DNS resolv timeout

Started by neopard, January 28, 2025, 12:40:16 PM

Previous topic - Next topic
 have a network connected to an OPNsense firewall, which in turn is the sole Ethernet device connected to a SOHO modem (which, unfortunately, I must keep because it supports a VoIP telephone line).

The SOHO modem has very limited configurability; its only role is to forward all ports (1-65535) to the IP address of OPNsense (the only connected device).

OPNsense (version 24.7.12_2-amd64; FreeBSD 14.1-RELEASE-p6; OpenSSL 3.0.15, just updated, but the issue was present before the update) is currently configured with UnboundDNS.

Under System → Settings → General, the DNS server is set to 127.0.0.1.
The "Do not use the local DNS service as a nameserver for this system" option is ticked, while "Allow DNS server list to be overridden by DHCP/PPP on WAN" is not.

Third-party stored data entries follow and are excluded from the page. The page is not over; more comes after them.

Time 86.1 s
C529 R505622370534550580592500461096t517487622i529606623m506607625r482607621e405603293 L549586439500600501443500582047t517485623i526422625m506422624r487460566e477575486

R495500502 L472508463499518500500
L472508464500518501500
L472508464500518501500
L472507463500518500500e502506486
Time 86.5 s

UnboundDNS is enabled, and the only selected option in its configuration is "Aggressive NSEC"
DNS over TLS is also enabled using Cloudflare's servers (1.1.1.1 on port 853, hostname one.one.one.one, etc.).

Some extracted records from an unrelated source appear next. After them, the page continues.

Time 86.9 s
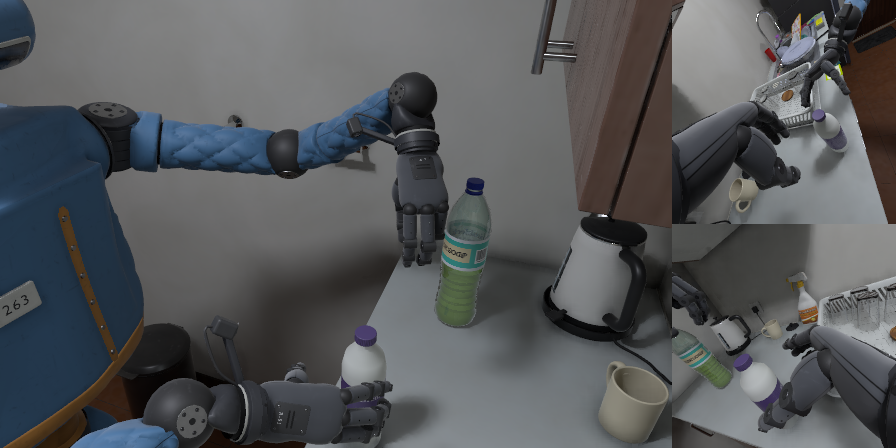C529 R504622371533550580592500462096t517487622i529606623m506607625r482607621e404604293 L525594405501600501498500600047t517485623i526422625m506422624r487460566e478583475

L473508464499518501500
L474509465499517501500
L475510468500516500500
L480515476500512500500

Clients are configured with automatic DHCP and receive the OPNsense interface as their DNS server.

With this setup, the network initially works fine, but after a few hours, users start reporting issues such as web pages failing to load and very slow browsing performance. The problem appears to be related to DNS requests failing, as ongoing downloads (already initiated) continue at normal speeds.

More specifically, most DNS queries time out (though not all). For instance, performing DNS resolutions will fail for the majority of queries, while a few succeed with normal response times.

The issue sometimes resolves itself after a few minutes but can persist for hours.


I performed various tests using different tools:

    From Linux:
    From Windows:
    • (c) nslookup google.com
    • (d) nslookup google.com 1.1.1.1
    • (e) Using the DNSJumper.exe tool to query multiple DNS servers directly.
    From OPNsense itself
    • (f) from Web gui Interfaces->Diagnostic->DNS resolves
    • (g) from root ssh shell with hostname command
    • From what I understand:

    In cases (a) and (c), the requests are routed through UnboundDNS on OPNsense.
    In cases (b), (d), and (e), the requests are made directly to external DNS servers (e.g., Cloudflare, Google, OpenDNS, etc.).
    When the issue occurs, even queries that bypass OPNsense and are sent directly to external DNS servers experience 70-90% timeouts. On DNSJumper.exe, most of the queried servers show as red (timeout), while the remaining servers respond within 10-40ms.

    the problem is the same also if the request are done in Interfaces -> diagnostic ->

    I tried connecting a PC directly to the SOHO router (in parallel with OPNsense, using a second Ethernet port on the modem). On this PC, the issue never occurs, even when the problem is active on the rest of the network. Multiple tests confirmed that DNS queries from this directly connected PC were successful with no timeouts.
    So, in some way, this make me think the problem is in OPNsense configuration.

    I have tried the following alternatives, but none made any difference:

    • -Disabling UnboundDNS and setting the DNS servers directly under System → Settings → General.
    • -Using UnboundDNS without DNS over TLS.
    • -Manually configuring DNS servers on individual PCs.
    • -Adding a firewall rule to allow all traffic to and from 1.1.1.1, 8.8.8.8, and 8.8.4.4.

    I also attach the image with last page of log of Unbound DNS



    Question:
    What can I do to understand the cause of the problem next time that it will present itself?

    Thanks

I don't know if it is pertinent but i'm out of ideas...

traceroute to a DNS server, when everything works correctly has no asterisks, when there are DNS timeouts there are.
BUT, pinging an internet IP works without problems

Again, if at the same time I try to resolv, trace  etc from a PC directly connected to the SOHO router (as opposed to one connected through OPNsense) I found no problems.